Ellis' First Solo Acoustic Album, Naked Truth, Set For February 9 Release 


An exciting, emotional guitarist and a strong, evocative songwriter…One of modern blues’ greatest performers.
—Vintage Guitar

A legend of American blues music…An American music treasure…Ellis delivers a sermon on the power and glory of the blues.
—Premier Guitar

Powerful, spine-tingling guitar and gritty, soulful vocals.


On Tuesday, December 12, Atlanta-based guitarist, vocalist and songwriter Tinsley Ellis announced the first set of dates for his massive, months-long 2024 Naked Truth solo acoustic tour. On Friday, February 9, Alligator Records will release Naked Truth, Ellis' first-ever solo acoustic album. That same night, he'll kick off the tour in the nearby Decatur, Georgia club, Eddie's Attic, before hitting the road. "Two guitars and a car,” he says of the simplicity of his North American touring situation. “When folks come to see me, I’ll have the guitars I used on the record with me, so what fans hear on the album is what they’ll get live." 

Naked Truth is steeped in the folk blues traditions of Muddy Waters, Skip James, Son House, Robert Johnson and even Leo Kottke. To the casual fan, this might seem to be a new direction, but for Ellis, it’s an extension of his music, as he taps into the raw essence of the blues. “This is a record I’ve always wanted to make, and one that my longtime fans have been asking for,” he says, noting he’s included an acoustic mini-set in his concert performances for years. In the last 12 months, Ellis has already performed over 100 solo shows, many as co-bills with his Alligator label-mate Marcia Ball. “I’m having so much fun playing these shows,” he says.

On Naked Truth (his 21st album), Ellis swaps his blistering, guitar-fueled full band workouts for equally passionate, soul-searching acoustic folk blues. His famed guitar chops and musical creativity are on full display throughout the album’s 12 songs, including nine newly written originals. Naked Truth was produced by Ellis, with the foot-stomping cover of Son House’s Death Letter Blues produced by Atlanta roots musician Eddie 9V. The album was recorded live in the studio using Ellis’ beloved 1969 Martin D-35 (a gift from his father) and his 1937 National Steel O Series guitars.
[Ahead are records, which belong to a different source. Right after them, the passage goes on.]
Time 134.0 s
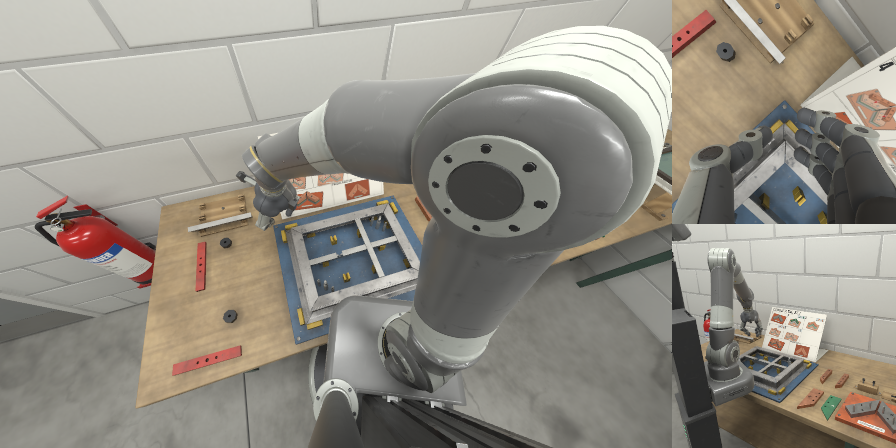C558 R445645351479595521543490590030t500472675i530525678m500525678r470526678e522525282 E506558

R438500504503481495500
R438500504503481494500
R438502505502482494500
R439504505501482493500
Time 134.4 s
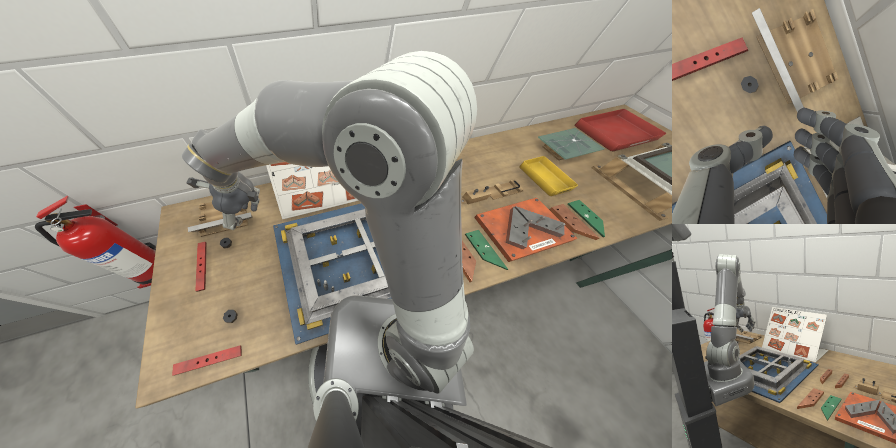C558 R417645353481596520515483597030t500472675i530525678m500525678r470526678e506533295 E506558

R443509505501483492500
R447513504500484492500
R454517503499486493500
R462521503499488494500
Whether intricately fingerpicking the Martin or playing hair-raising slide on the National Steel, Ellis delivers each song with unvarnished intimacy.

According to Ellis, “In this format  there’s a new depth to the emotion of my music. When it’s just you, your voice and your guitar, you have to deliver raw, honest emotion to your audience. You can’t just give them volume, energy and exciting playing. The audience has to feel what you’re putting into the song and has to believe you. When I play and sing in the solo acoustic format, there is truly nowhere to hide. I can’t hide behind a loud, distorted guitar. I can’t hide behind a drum beat or a bass line. It’s just me and my instrument, stripped bare of the other players and their various instruments. In a way, it’s a form of confession. It’s the artist’s most honest musical statement of his or her songs.”  

Naked Truth is a revelation. Stripped of the electric fervor that defined his previous works, Ellis' acoustic music carries a rawness that speaks directly from his soul. The songs unveil another side of Tinsley Ellis, but one that is totally recognizable to his fans. His gruff, full-throated vocals intertwine seamlessly with the bare, acoustic arrangements, creating an album that is both timeless and immediate. No Depression says, “Ellis shines. When the tempo slows, the intensity doesn’t waver.” Blues Music Magazine states, “Tinsley Ellis is a powerful and commanding presence. His music is impossible not to enjoy.” Rolling Stone declared, "His eloquence dazzles.”